I’m honored to present our guest writer, Katie Rose, who is my teacher, mentor and dear friend. She was the Director of Jivamukti Yoga Sydney and is a mom to three gorgeous boys. Katie also wrote the Foreword for Anna and her Rainbow-Colored Yoga Mats. She shares her insights on ways to ease the stress of school transition.
Reflections from an Australian Yogi mum about school transition
‘The nature of external reality is constant change, the nature of the true Self is changeless ’ Buddha
This year is a big one for me and my family as both of my children started school (in Australia where we live the school year starts in January).
My three year old began three days a week at a wonderful local community run preschool and my ‘big boy’ (five year old) started ‘big boy school’. So grown up!
The transition for all of us has been huge, we’ve gone from the gentle rhythm of daytime sleeps, local park and library visits and lots of time at home just hanging out to the busy-ness of bags packed, uniforms on and school bells ringing.
Both my boys have loved school (so far – we’re just at the beginning and I do realise this could and probably will go through phases and changes) and our new rhythm is starting to flow.
Here are some tips which reflect some of the processes and dreamings I went through as I ‘let go’ and my children and I move into this new phase.
I hope they will be of help to you.
Many of these tips apply not only to beginning school but to beginning any new phase or transition in your family’s life. For example, many of the ideas here applied when I was toilet training my boys (another big transition) or when I had times that I had to travel or we travelled together and our usual routine was disrupted.
Six ways to ease the stress of the whole family during the school transition
1. As things change keep as much as possible the same
For example pack familiar foods in their lunchboxes, choose things your children know and love to eat. Even using a familiar container, bag or drinks flask is helpful in giving your child a sense of continuity and familiarity rather than an ‘everything is new’ feeling which might be overwhelming.

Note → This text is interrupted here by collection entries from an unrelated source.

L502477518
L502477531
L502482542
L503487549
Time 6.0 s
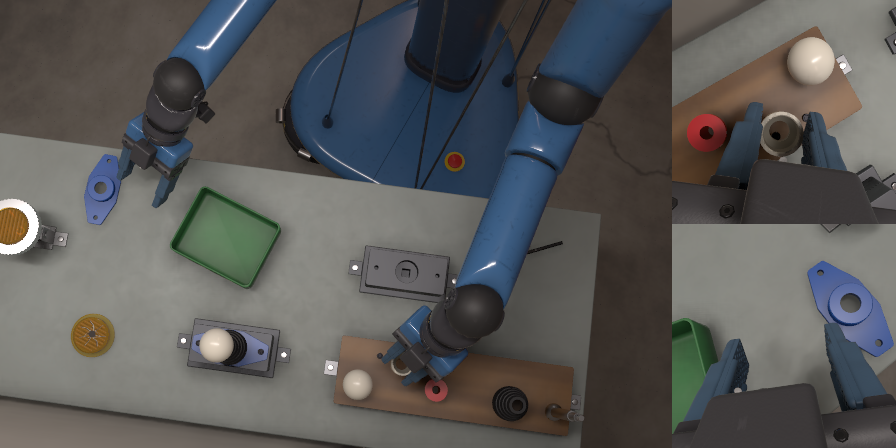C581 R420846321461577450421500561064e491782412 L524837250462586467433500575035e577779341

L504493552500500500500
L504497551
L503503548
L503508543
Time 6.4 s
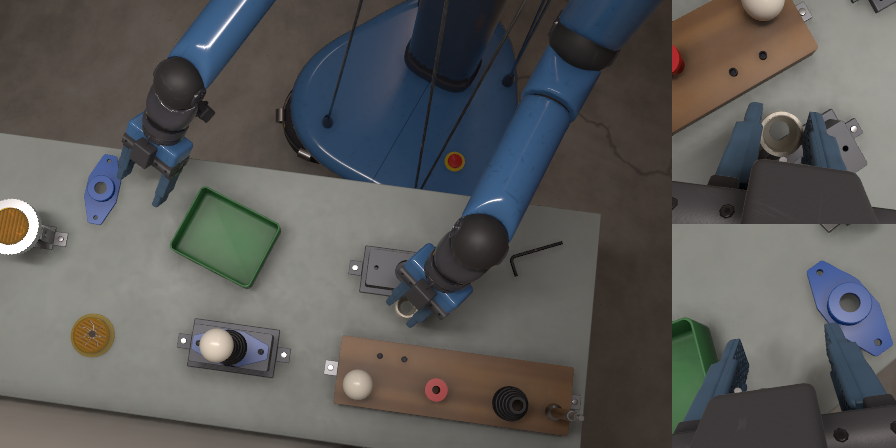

Another good example here is around the bedtime routine. Keep things the same. We do bath / pajamas / story / sleep and it is exactly the same every night.
2. Prioritize sleep and rest
Don’t under estimate how much energy a new rhythm asks of a littlie. Keep things simple. We’ve spent lots of afternoons after school quietly at home and minimised play dates or other activities such as swimming lessons for a while.

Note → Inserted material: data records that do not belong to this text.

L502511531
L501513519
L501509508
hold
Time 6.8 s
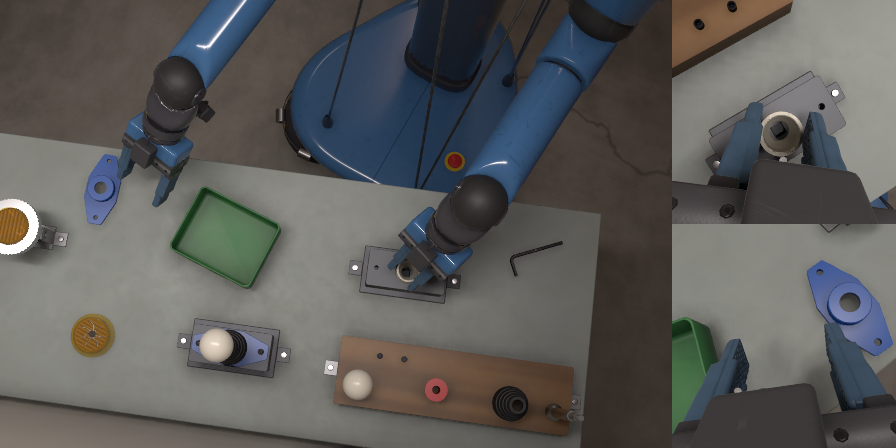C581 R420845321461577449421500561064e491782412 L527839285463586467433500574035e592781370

3. Don’t probe and interrogate your child about their day
I learnt this one the hard way! I’m was so excited to hear all about what my children had been up to that I couldn’t help myself and become a little overbearing with my questioning after school. Getting information out of them was like trying to get blood from a stone!
What I have found is that when I back off they come to me and chat about school when they are ready. Often the timing is incongruous but as long as I’m around and willing to listen they are actually happy to share a fair bit in their own time and their own way.
4. Allow some regression
As your child moves forward in life sometimes a few steps backwards happen too. You might find your little one is extra clingy or needs more help falling asleep at night or using the bathroom for example. Relaxation and confidence building techniques can help here.

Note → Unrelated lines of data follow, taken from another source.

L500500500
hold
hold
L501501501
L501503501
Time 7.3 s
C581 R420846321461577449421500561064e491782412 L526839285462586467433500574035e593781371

Giselle recommended Carolyn Clarke’s book, Imaginations: Fun Relaxation Stories and Meditations for Kids, which we are excited to try out together. Be forgiving and know that this is just a phase that will pass. Young children need to know we are there to ‘hold the space’ for them when changes happen in their lives.
5. Practice active relaxation techniques
My boys love the Kids Yoga Stories books. They read and act out Sophia’s Jungle Adventure together after school. I’m so happy to have found an activity that the boys can do together, other than involving screen time. They act out the jungle animals and we talk about Costa Rica and other similar places as a family.
Kids yoga helps children to be adaptable and teaches them stress management techniques which will be valuable into adulthood.
6. Prioritize a nourishing diet that gives sustained energy
Lots of parents notice their children don’t eat much when in school or preschool. The new routine, the whole concept of a lunch box or canteen meal and the self- sufficiency of meal times in the big world rather than at home can be a lot for a little one to deal with.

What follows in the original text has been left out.